Studying cyber attacks has taught the industry much about the weaknesses they exploit. As that knowledge grows, so security best practices and standards develop. These help system architects to understand the protection their assets require and techniques to resist attacks. IEC 62443, for example, founded on a risk-based analysis of potential threats, is emerging as an international standard for cyber security.

By assessing the risk to a system based on the consequences and impact of a successful attack, IEC 62443 defines five security levels (Figure 1), covering devices from those that do not require protection to those that require the highest levels of threat resistance.

Cyber security mix

Mutual authentication between end nodes, the devices they connect with (e.g. a gateway) and/or the cloud allows only genuine, uncompromised devices to communicate – as shown in Figure 2.

Without robust authentication, it may be possible to connect to, clone or load malware onto a genuine device. ‘Bad actors’ can then subsequently exploit the connection to disrupt the proper functioning of products or services, or intercept data. In addition, authentication protects providers of products or services against misuse by customers. Failures in the field can occur when non-genuine spare parts are used or counterfeit devices are inserted or an unauthorised repair is attempted. Authentication highlights rogue activity, ultimately saving the provider bearing the costs of rectification.

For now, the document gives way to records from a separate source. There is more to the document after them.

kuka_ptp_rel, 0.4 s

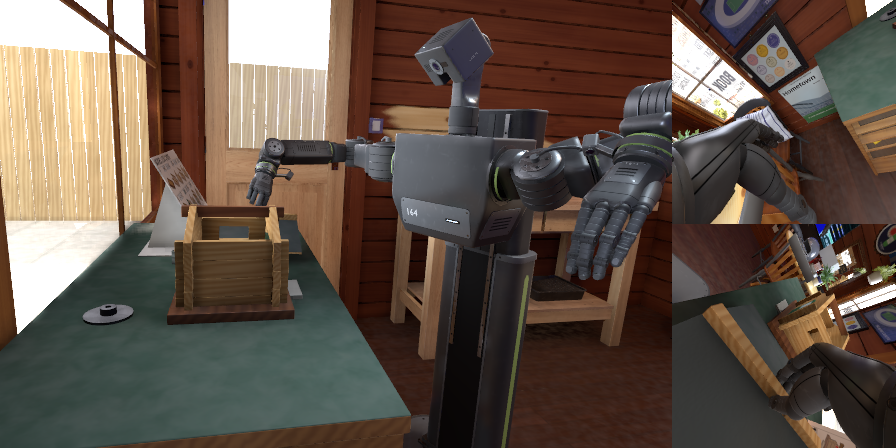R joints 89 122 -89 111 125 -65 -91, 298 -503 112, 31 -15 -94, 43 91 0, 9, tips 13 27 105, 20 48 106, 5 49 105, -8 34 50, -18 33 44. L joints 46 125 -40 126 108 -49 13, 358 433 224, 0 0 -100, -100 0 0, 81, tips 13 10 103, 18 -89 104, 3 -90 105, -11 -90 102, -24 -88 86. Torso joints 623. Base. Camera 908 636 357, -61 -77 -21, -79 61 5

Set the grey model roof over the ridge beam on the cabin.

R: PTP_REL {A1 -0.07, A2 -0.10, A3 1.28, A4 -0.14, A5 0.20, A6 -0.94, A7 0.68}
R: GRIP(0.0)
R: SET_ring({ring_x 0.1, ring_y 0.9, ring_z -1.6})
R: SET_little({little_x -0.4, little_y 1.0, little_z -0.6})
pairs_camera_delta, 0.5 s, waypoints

Figure 2.  Hardened device identities for secured connectivity to  the cloud

Above: Figure 2. Hardened device identities for secured connectivity to the cloud

In practice, effective cyber protection relies on several commonly employed defences as illustrated in Figure 3. These include secured communications, secured boot sequence of connected devices, and secured processes for applying firmware updates over the air (OTA).

Securing communications is important to prevent malicious agents interacting with connected devices or eavesdropping to gain intelligence or steal IP. In addition to authenticating components and personnel, and enabling connected devices to have unique credentials, encrypting exchanged data is also necessary to prevent these types of attacks. Where devices are to receive OTA (over-the-air) updates, securing this process is essential to prevent malicious software being introduced. Authentication and integrity checking is again essential, together with securing the loading mechanisms and signing and/or encrypting the code to be loaded. Secured boot processes using techniques such as code signing provide further protection for connected devices when they are most vulnerable to attack.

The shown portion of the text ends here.